Highly Efficient Antifouling Coating of Star-Shaped Block Copolymers with Variable Sizes of Hydrophobic Cores and Charge-Neutral Hydrophilic Arms
Abstract
Star-shaped block copolymers (SPs) have shown promise as antifouling coating materials on water purification membranes. The unique architectural design of these SPs, composed of covalently linked hydrophobic core and hydrophilic arms, offers the flexibility of tailoring the core and/or arm compositions to achieve properties on demand. Here, variable sizes of SPs with increasingly hydrophobic polystyrene cores (PSCs) and longer hydrophilic poly(ethylene glycol) (PEG) arms were synthesized to evaluate their coatability on polysulfone ultrafiltration (PSF UF) membranes and to study the effect of the hydrophilic PEG arm lengths on the antifouling properties of SP-coated membranes. The oleophobicity evaluated from underwater hexadecane contact angle (CA) measurements of SP-coated membranes increased by approximately 3 times, leading to almost 7 times improvement in permeation flux during oil emulsion filtration. No flux recovery was observed for the pristine PSF membrane, whereas 100% flux recovery ratio (FRR) was achieved for SP-coated membranes.
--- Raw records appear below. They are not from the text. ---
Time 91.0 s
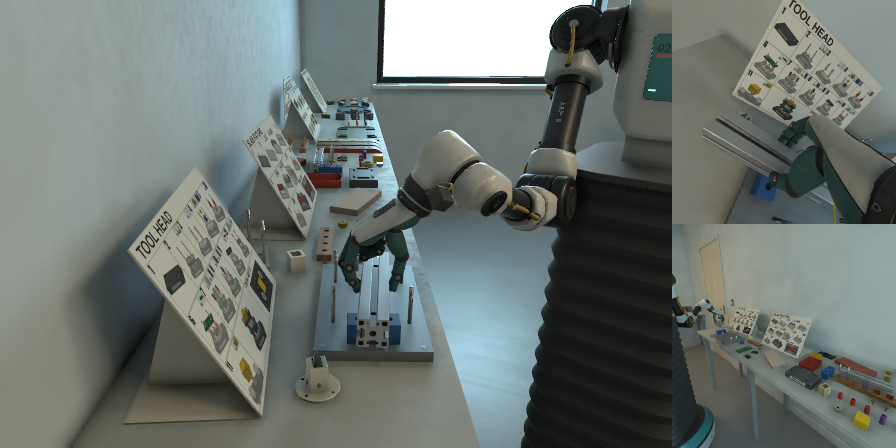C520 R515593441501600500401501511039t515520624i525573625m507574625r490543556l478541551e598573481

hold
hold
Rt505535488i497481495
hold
The filtration of bovine serum albumin (BSA) protein solution exhibited an improvement in the permeation flux by 2.7-8.9 times for SP-coated membranes. The FRR was only 64% for the pristine PSF membrane, as opposed to nearly 100% FRR for all SP-coated membranes. The stability of the SP coating was tested by rigorous washing with Tween 80 surfactant and three-cycle oil emulsion filtrations. Surfactant washing only removed the loosely bound extra layers of SP coating, leaving the surface-bound and pore-entrapped stable SP coating with remarkable antifouling properties. Since SP3 with the largest hydrophobic PSC showed much better performance, the effect of increasing its PEG arm length on the antifouling properties was studied further, and the largest size SP3 with the longest PEG arm was the optimum antifouling coating. This study provides insights into the design of block copolymer nanoarchitecture to develop antifouling surfaces of interest ranging from water purification to biomedical applications.